Blockchain: Understanding basics - part 1

Blockchain: Understanding basics - part 1

In this article let's try to demystify and understand the basics of the blockchain infrastructure and see how it contributes to the web3 ecosystem.

What is a blockchain?

Basically, blockchain is a Data Structure. Very similar to other data structures like databases (rows, columns, tables), text files, CSV, images, lists, and so on. Blockchain competes most closely with a database.

For an analogy, let's visualize blockchain as pages in a book
Chain = Book
Block = Page
Blocks in Chain = Pages in Book
Each page in a book contains:

  • text: content/story

  • information about the page: chapter number/title, page number

Similarly in a blockchain block, each block has:

  • contents of the block: Transaction details in cryptocurrency, or any data which we prefer to store

  • header: Metadata - data about the block. Some sort of technical info about the block, a reference to the previous block, and a fingerprint (hash) of the data for the current block

In blockchains, each block references the previous block by a computed hash value called the block’s fingerprint. The fingerprint is computed based on the contents of the block.

The concept of maintaining a reference to the previous blocks can be visualized as a linked list structure. In the linked list each node holds a reference to the next node, whereas in the blockchain each block holds a reference to the previous block.

books_and_blocks

This creates the fancy structure called the blockchain!


The fingerprint in each block is responsible for taking care of the consistency and validity of the data. If someone tries to meddle with any of the data, they have to end up regenerating all the fingerprints from that point forwards and the blockchain will look different. This is basically impossible as the process of creating fingerprints is difficult and slow. Therefore, if someone wants to re-write parts of the blockchain, it will take them a long time, and they have to catch up with and overtake the rest of the honest network. Which is not feasible.

Hence the blockchain is called immutable (as it cannot be changed).

The below image shows the inside of a blockchain block: the fingerprints are unique to the block’s contents.

block-chain-inside


Data Distribution

There are two ways of distributing data in a network: Client-Server and Peer to peer. Blockchain is built on top of the peer-to-peer model.

peer-to-peer and client-server

Client-server
This is a traditional approach where the server holds 100% of the data, and the clients connect via required protocols to access/consume the data.

Peer-to-peer
In peer-to-peer models, each peer has 100% of the data (or as close to it as possible), and updates are shared around. This is less efficient than client-server, as data is replicated many times. However, it's more robust as there is no central server that can be controlled, so closing down peer-to-peer networks is harder.

But on the contrary, the peer-to-peer model comes with its downsides. In the real world each peer on the network is gonna process and update at its own speed and latency and end up having varied states at a given timestamp. Deciding on which peer holds the valid data and which peer has stale or tampered data is ambiguous.

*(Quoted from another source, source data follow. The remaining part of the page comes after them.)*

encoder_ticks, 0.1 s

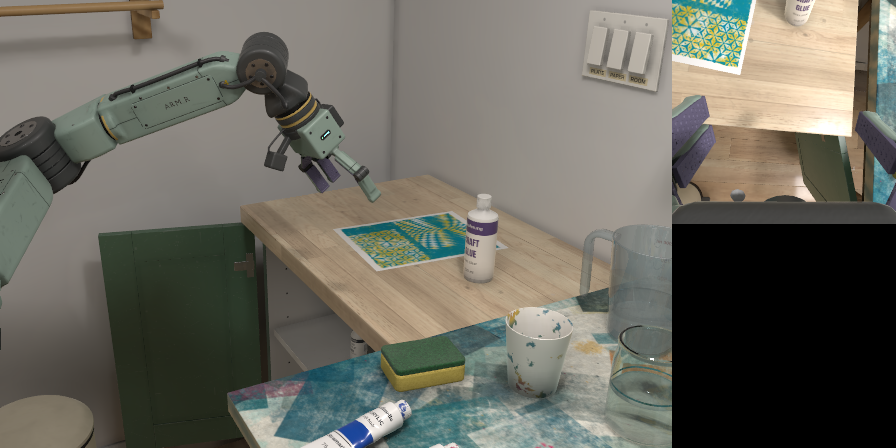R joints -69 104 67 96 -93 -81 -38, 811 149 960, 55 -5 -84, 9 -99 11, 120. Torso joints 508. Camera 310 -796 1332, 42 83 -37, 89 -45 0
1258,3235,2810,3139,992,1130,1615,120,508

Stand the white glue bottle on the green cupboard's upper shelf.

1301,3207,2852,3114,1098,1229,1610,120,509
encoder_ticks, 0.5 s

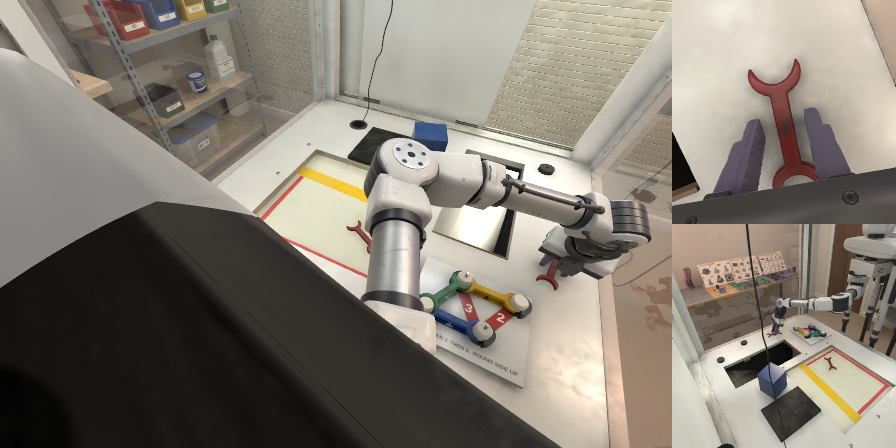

This conflict is resolved by a rule called the “longest chain rule” - If you see multiple blocks, treat the longest chain as legitimate. We can discuss in-depth on this conflict resolution and consensus in a separate article.


Conclusion

Blockchain is not something that is associated with only Bitcoin. Ethereum is a great variant of blockchain with smart contracts. There are significant challenges involved.
On the other hand, private or internally distributed ledgers and blockchains can be deployed to solve a wide range of problems and use cases.